3. Und zum Schluss der 3.Vers „Und ihr sollt mir ein Königreich von Priestern und ein heiliges Volk sein.“
(Videoeinlange 5. Renate (1,17min), 6. Marit (1,25min))
Alle Völker der Erde sollen erfahren, was dem Volk Israels damals zugesagt wurde: Gott hatte seine Macht und Fürsorge gezeigt und dem Volk offenbart, dass auch sie allen Völkern seine Macht, Güte und Liebe bezeugen konnten.
Wie leicht vergessen wir in Zeiten wenn es uns gut geht den Auftrag Jesu „Machet zu Jüngern alle Völker“. Wie leicht beten wir nur dann, wenn wir in Not sind. Wie leicht packen wir Gott in die Kirchenwände am Sonntag aber sonst kommt sein Name in unserem Vokabular nicht vor. Wäre es nicht gut, wenn wir diese Krisenzeiten dazu nutzen täglich mit Gott ins Gespräch zu kommen und sein Wort in die Welt zu tragen. Nur so können wir die Krisen bewältigen. Nur so können wir einen Neuanfang machen und nur so können wir Frieden schließen unter den Völkern, unter den Nachbarn und in der Familie.

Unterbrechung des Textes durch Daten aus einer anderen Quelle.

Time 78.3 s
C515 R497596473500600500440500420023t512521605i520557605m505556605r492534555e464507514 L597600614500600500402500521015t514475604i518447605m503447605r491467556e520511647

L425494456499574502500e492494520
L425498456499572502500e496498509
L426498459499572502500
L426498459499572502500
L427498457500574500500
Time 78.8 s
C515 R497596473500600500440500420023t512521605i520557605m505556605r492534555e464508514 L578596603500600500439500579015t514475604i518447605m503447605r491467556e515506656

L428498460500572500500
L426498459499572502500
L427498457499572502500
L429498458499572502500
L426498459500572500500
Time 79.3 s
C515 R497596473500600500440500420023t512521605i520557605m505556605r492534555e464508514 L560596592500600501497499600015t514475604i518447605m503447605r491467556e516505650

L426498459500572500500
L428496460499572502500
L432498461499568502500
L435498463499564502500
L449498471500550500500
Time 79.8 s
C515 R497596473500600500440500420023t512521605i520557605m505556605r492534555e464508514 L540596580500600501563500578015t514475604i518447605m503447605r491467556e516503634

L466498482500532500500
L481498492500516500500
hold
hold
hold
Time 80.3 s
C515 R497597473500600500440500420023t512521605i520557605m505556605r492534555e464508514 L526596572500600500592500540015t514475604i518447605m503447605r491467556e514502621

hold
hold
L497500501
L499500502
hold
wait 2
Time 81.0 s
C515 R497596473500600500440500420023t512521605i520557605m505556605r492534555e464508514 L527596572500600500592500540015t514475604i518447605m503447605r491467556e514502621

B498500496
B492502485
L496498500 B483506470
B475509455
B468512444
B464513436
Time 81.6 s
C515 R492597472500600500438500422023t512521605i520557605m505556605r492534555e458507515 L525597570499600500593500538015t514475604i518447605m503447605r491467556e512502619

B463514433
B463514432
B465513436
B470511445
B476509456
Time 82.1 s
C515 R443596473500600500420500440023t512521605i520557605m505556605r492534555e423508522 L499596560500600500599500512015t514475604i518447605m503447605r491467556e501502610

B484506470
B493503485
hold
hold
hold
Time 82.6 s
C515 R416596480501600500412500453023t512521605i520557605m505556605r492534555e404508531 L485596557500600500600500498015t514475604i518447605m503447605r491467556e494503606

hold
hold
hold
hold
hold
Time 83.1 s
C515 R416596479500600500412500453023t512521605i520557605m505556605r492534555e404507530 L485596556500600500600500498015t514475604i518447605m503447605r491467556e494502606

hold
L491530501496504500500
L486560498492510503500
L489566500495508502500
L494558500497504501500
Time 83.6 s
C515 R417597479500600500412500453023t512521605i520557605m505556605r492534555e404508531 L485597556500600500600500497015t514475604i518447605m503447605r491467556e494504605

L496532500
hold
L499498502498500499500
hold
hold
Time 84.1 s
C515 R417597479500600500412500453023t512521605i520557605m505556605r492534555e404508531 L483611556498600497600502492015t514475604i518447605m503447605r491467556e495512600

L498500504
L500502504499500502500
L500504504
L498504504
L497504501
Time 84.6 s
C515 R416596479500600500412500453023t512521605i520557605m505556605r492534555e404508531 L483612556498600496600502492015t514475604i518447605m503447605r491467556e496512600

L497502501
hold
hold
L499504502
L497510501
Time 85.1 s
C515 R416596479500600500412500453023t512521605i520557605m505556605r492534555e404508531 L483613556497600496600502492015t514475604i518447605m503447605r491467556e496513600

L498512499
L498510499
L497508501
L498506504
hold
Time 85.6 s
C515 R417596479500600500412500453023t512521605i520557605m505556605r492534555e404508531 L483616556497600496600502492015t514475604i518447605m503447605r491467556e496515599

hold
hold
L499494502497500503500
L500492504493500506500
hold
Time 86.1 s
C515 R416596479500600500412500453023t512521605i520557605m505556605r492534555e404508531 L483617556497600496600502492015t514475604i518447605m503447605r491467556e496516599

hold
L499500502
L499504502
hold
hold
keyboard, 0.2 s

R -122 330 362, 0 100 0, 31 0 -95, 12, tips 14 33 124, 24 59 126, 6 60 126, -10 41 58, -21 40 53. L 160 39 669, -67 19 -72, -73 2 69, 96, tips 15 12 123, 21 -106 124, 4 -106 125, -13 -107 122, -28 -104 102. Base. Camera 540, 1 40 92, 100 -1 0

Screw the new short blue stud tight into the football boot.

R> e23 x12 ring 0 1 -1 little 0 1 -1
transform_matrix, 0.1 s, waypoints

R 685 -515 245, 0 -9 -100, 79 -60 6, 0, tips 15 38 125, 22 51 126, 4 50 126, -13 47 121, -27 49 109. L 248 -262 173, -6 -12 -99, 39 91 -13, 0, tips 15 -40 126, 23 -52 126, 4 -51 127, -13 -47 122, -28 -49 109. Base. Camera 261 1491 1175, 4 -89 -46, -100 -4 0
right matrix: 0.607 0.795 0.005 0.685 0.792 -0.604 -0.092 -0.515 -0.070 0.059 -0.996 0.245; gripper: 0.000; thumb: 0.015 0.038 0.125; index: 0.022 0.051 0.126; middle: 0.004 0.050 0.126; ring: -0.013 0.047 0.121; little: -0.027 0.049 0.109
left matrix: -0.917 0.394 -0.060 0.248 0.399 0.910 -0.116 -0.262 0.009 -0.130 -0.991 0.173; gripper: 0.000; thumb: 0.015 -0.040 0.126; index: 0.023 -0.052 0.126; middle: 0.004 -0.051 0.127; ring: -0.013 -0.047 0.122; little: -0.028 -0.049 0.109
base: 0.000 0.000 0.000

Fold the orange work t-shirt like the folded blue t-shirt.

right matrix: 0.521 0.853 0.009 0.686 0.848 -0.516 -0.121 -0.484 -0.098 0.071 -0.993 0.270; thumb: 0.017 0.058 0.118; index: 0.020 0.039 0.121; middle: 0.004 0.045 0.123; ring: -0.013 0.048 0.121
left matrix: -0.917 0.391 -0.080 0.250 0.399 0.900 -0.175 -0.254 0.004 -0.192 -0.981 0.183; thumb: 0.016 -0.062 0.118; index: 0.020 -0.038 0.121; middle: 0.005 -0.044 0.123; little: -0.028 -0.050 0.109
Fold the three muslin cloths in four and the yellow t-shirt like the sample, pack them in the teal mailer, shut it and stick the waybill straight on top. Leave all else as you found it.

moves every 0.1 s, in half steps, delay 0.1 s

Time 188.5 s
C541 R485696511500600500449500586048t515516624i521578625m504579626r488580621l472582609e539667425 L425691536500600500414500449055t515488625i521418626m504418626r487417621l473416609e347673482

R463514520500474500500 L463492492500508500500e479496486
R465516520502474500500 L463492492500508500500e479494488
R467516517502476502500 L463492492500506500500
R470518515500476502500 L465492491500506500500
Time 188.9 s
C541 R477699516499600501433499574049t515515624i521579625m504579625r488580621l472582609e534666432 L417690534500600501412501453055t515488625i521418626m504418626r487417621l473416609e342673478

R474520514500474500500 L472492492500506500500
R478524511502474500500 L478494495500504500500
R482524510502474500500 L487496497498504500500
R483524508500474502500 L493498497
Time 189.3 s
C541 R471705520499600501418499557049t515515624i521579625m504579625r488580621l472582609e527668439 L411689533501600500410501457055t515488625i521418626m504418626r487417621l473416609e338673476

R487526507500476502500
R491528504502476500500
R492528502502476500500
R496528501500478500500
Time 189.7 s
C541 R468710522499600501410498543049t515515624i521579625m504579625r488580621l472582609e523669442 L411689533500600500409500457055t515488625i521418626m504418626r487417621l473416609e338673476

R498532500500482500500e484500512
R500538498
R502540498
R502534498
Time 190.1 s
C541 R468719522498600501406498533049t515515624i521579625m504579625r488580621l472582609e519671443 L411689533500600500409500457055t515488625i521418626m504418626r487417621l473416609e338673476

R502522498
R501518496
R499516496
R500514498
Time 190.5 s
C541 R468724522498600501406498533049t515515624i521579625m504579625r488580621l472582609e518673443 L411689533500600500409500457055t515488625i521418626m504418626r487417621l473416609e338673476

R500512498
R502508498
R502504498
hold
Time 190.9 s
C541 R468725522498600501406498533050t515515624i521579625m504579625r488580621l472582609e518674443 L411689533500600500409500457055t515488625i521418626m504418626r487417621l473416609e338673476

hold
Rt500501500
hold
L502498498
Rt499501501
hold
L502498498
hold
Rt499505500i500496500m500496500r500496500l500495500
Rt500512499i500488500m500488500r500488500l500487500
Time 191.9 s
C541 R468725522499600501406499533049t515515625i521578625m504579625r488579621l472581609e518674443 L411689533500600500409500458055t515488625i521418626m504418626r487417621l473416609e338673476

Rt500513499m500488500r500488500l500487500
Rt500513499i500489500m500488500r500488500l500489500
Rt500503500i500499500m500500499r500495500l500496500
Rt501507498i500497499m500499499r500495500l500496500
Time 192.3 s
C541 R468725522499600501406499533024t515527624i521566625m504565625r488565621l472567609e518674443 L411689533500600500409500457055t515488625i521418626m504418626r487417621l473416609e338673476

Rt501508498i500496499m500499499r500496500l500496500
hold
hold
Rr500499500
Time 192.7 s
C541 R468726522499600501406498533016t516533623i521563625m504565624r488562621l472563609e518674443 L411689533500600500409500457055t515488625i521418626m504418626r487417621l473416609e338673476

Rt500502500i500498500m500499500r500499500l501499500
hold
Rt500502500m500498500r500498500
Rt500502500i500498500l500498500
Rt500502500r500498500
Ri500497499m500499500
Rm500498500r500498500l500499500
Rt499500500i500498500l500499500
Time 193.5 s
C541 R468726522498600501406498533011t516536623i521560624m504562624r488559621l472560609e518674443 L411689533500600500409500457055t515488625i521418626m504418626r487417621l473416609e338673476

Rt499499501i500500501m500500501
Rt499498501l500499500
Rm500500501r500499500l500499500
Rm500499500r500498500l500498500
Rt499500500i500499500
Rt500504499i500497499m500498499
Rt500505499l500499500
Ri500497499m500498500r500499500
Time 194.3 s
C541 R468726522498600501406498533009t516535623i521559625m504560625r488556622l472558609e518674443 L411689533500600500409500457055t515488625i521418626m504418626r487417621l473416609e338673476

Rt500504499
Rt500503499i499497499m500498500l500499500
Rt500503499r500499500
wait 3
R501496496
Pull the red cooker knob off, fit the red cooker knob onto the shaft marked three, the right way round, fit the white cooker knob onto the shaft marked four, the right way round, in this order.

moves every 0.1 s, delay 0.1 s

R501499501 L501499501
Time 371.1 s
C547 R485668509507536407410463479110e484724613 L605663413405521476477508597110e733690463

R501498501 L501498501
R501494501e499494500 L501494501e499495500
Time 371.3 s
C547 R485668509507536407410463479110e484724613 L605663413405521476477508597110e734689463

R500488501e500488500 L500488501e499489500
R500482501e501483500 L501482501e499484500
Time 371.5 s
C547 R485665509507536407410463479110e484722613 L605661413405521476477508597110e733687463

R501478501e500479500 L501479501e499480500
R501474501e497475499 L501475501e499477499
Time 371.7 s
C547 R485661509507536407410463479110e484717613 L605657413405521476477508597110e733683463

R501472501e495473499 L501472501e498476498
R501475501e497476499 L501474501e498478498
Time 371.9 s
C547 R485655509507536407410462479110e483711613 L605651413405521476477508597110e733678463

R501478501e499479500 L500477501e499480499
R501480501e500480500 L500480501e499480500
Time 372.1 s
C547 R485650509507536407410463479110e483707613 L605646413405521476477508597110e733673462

Im Mittelpunkt von allem, was in diesem Text gesagt wurde, ist der HERR. Jahwe. Der da ist, der bei uns ist. Von ihm ging damals in der Wüste die klare Zielsetzung hervor. Wir als Erben dieser Zielsetzung haben den Auftrag, bewusst an seinem Königreich zu arbeiten. Wir tragen Verantwortung für die Welt. Damit wir auch hier schon spüren, dass Gottes Reich und damit Frieden Wirklichkeit wird.
Auch Anne Frank wünschte sich die heile Welt. Am 6 Juli 1944 schrieb sie in ihr Tagebuch:
„Wie schön und gut würden alle Menschen sein, wenn sie sich jeden Abend vor dem Einschlafen die Ereignisse des ganzen Tages vor Augen führten und überlegten, was gut und was schlecht gewesen ist.“
Denn wenn das geschieht, kann man daraus auch Konsequenzen für den morgigen Tag ziehen und versuchen, besser zu machen, was mir heute noch nicht gelungen ist.
Amen
Und der Friede Gottes, der alle Vernunft übersteigt, bewahre eure Herzen und Sinne in Christus Jesus, Amen.